563 lines (489 loc) · 12.2 KB

Krakatau assembly syntax

This is a low level specification of the Krakatau assembler syntax. For a high level introduction to the Krakatau assembler, click here.

Tokens

NL represents one or more newlines, with optional comments or other whitespace. Comments begin with ; and continue until the end of the line. Places where NL appears in the grammar must have a newline. All other tokens are implicitly separated by non-NL whitespace (you can't break lines except where permitted by the grammar).

WORD:
    (?:[a-zA-Z_$\(<]|\[[A-Z\[])[\w$;/\[\(\)<>*+-]*

REF:
    \[[a-z0-9_]+\]

BSREF:
    \[bs:[a-z0-9_]+\]

LABEL_DEF:
    L\w+:

STRING_LITERAL:
    b?"[^"\n\\]*(?:\\.[^"\n\\]*)*"
    b?'[^'\n\\]*(?:\\.[^'\n\\]*)*'

INT_LITERAL:
    [+-]?(?:0x[0-9a-fA-F]+|[1-9][0-9]*|0)

DOUBLE_LITERAL:
    [+-]Infinity
    [+-]NaN(?:<0x[0-9a-fA-F]+>)?
    [+-]?\d+\.\d+(?:e[+-]?\d+)?       // decimal float
    [+-]?\d+(?:e[+-]?\d+)             // decimal float without fraction (exponent mandatory)
    [+-]?0x[0-9a-fA-F]+(?:\.[0-9a-fA-F]+)?(?:p[+-]?\d+)       // hex float

A WORD consists of one or more ascii letters, digits, _, $, ;, /, [, (, ), <, >, *, +, or -, except that it must start with a letter, _, $, [, <, or (, and if it starts with [, the second character must be A-Z (upper case) or [. (A token with [ followed by a digit or lowercase letter is instead parsed as the BSREF or REF token type).

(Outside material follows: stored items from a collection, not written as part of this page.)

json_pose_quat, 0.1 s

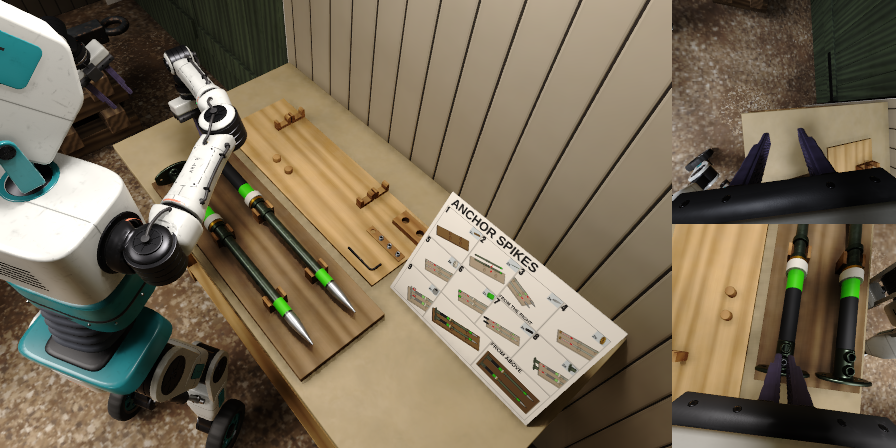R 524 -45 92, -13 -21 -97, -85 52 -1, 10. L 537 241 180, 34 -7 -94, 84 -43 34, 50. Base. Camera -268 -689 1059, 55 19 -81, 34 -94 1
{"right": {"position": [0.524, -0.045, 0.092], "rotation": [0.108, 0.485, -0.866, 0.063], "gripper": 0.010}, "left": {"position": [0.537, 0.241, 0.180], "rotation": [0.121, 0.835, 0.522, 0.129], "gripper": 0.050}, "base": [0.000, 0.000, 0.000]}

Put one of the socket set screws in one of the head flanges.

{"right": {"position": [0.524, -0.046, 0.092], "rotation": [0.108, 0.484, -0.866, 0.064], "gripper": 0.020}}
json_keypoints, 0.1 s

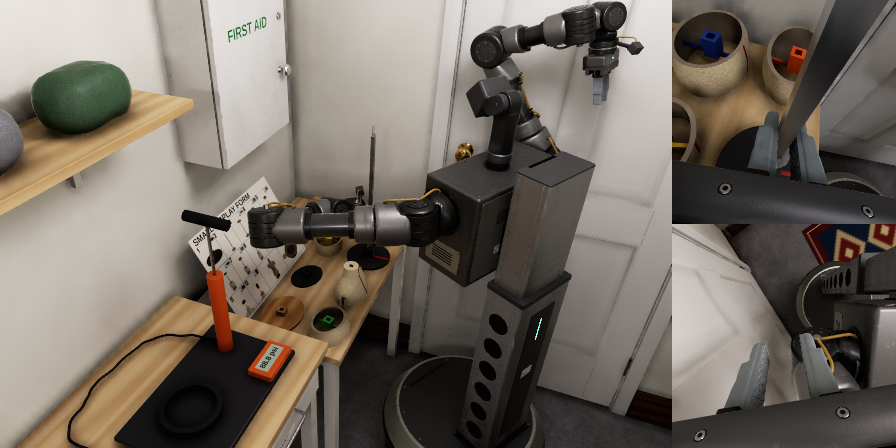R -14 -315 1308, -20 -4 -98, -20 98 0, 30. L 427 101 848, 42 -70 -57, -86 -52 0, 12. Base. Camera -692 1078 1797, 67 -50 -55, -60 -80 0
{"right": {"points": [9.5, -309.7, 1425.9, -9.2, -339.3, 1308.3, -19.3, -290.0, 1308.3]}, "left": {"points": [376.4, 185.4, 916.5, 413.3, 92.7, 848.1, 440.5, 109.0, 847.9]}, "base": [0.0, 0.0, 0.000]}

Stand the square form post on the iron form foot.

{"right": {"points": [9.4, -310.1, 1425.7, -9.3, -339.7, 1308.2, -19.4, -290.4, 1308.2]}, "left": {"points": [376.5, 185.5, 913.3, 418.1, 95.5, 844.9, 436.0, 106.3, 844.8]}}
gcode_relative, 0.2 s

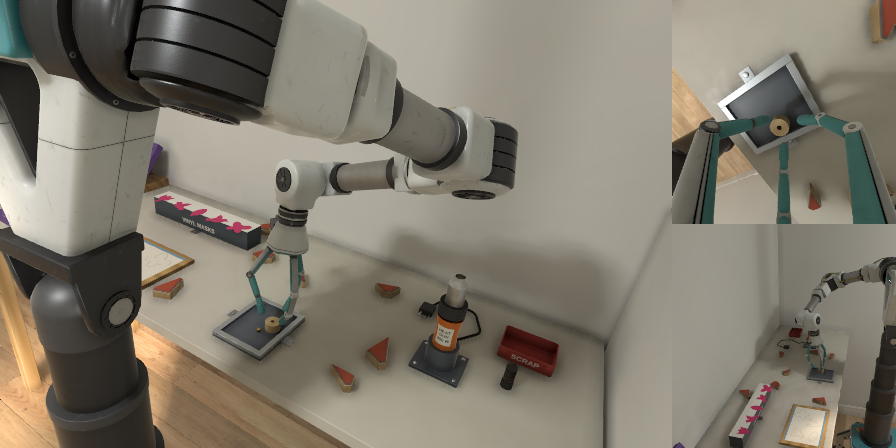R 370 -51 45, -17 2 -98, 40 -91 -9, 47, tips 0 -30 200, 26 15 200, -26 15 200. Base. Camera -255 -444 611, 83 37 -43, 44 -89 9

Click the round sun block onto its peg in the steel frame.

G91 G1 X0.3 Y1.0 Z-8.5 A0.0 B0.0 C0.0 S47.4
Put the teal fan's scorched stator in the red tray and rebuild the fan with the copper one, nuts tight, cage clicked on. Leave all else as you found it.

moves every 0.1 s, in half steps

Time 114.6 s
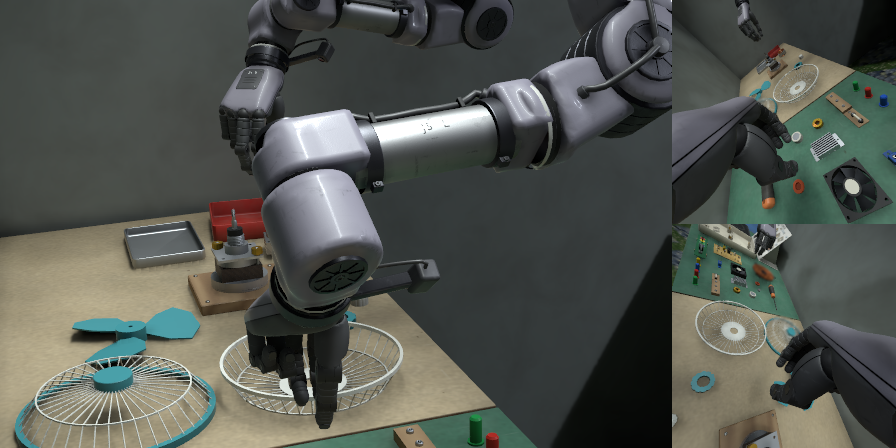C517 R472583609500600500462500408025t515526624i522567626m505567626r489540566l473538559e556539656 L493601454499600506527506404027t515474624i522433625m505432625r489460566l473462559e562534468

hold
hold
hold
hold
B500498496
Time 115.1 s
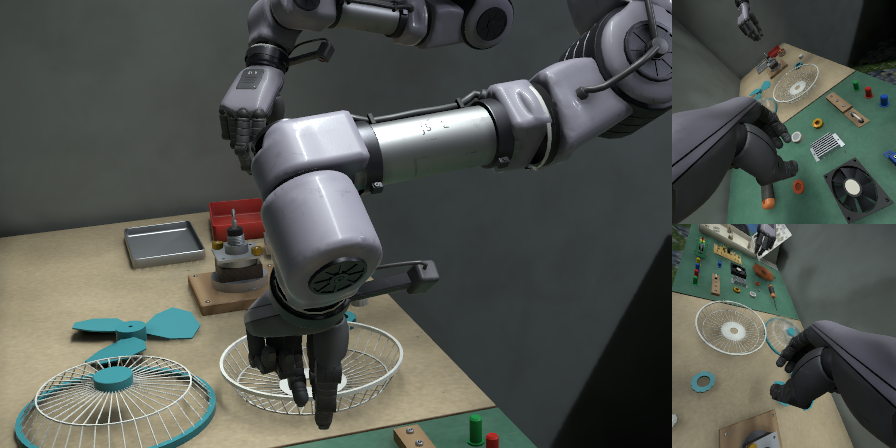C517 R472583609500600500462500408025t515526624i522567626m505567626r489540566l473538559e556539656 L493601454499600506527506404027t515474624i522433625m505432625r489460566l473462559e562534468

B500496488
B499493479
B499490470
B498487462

LONG_LITERAL has the same format as INT_LITERAL followed by an uppcercase L. FLOAT_LITERAL has the same format as DOUBLE_LITERAL followed by a lowercase f.

NaNs with a specific binary representation can be represented by suffixing with the hexadecimal value in angle brackets. For example, -NaN<0x7ff0123456789abc> or +NaN<0xFFABCDEF>f. This must have exactly 8 or 16 hex digits for float and double literals respectively.

As an example of hexidecimal float literals, the minimum positive float is 0x0.000001p-125F and the maximum negative double is -0x0.0000000000001p-1022. Likewise, the maximum denormal is 0x0.fffffffffffffp-1022.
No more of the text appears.